The new use developed for oil pumping takes this concept further by refining it with double-sided magnetic fields and a long track. The magnetic fields are electronically controlled.

The linear motor used in the oilfield pump has been designed to provide several needed functions. It offers controlled, uniform acceleration at the stroke beginning and end, and a longer period of constant speed for a longer, smoother stroke. Further, individual components of a stroke, i.e., length, up-speed and down-speed, are easily adjusted/maintained with a Siemens electronic controller.
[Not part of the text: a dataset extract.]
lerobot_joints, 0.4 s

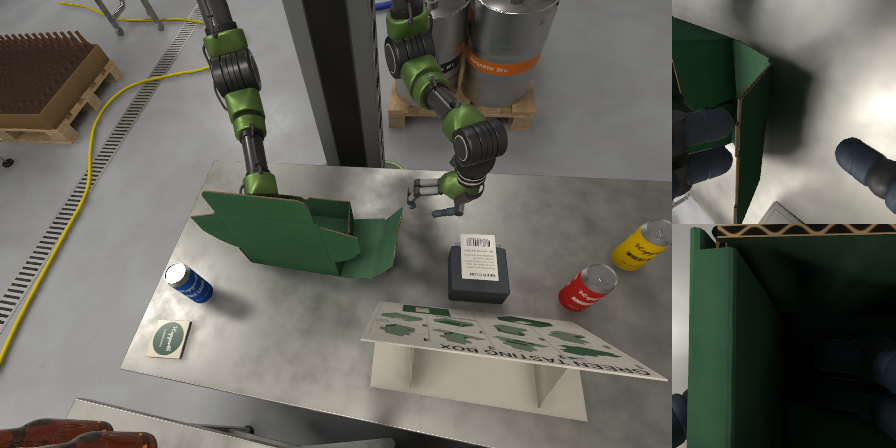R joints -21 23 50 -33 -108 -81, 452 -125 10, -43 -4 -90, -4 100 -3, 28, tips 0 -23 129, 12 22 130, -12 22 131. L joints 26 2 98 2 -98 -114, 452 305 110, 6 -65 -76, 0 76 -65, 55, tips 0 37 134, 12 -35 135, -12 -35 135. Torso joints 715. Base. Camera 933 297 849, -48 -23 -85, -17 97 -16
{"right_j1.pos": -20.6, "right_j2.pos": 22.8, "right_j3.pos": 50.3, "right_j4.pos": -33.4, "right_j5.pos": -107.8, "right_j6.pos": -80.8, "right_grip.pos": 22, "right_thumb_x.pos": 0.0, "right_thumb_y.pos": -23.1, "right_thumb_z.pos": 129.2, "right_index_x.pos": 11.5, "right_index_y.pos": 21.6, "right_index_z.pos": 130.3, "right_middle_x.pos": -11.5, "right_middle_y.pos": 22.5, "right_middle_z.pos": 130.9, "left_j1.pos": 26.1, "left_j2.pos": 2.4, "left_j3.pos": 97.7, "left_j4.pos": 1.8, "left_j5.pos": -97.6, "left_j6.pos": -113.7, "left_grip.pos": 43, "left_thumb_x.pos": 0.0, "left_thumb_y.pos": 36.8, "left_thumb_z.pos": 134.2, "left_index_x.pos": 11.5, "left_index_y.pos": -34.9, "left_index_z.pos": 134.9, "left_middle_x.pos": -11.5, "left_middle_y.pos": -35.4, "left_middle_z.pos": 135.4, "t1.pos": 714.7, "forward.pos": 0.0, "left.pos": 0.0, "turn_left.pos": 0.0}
And, the unit can be monitored remotely over a cellular network.

Benefits of LIMA include: low energy use per barrel lifted; significantly improved oil output with longer strokes; good performance in deep wells—even operating below 12,000 ft; and the improved stroke characteristics means significant stress reduction on down-pipe components, resulting in far less wear and, thus, less-frequent maintenance.

The LIMA pump was created in China more than five years ago and has been tested, operated and approved by SINOPEC. Some 50 units are now operating in China, and a new factory is under construction in Wu Han, to meet anticipated demand.

Continuous Pump to Surface. Some six years ago, SOS Oiltools (now Weatherford-BMW), Lloydminster, Alberta, Canada, announced an innovative breakthrough in an alternative pumping method. The Continuous Pump to Surface System (CPTS)* is a rodless production system that performs well in diverse applications. It is designed as an alternative when conventional production systems fail under adverse conditions. The oversized and modified pump-to-surface pump is anchored downhole (Fig. 2), and production is achieved by reciprocating the entire tubing string via a hydraulic stroking unit (VSH Hydraulic Unit). This approach is specifically designed to maximize production and minimize downtime.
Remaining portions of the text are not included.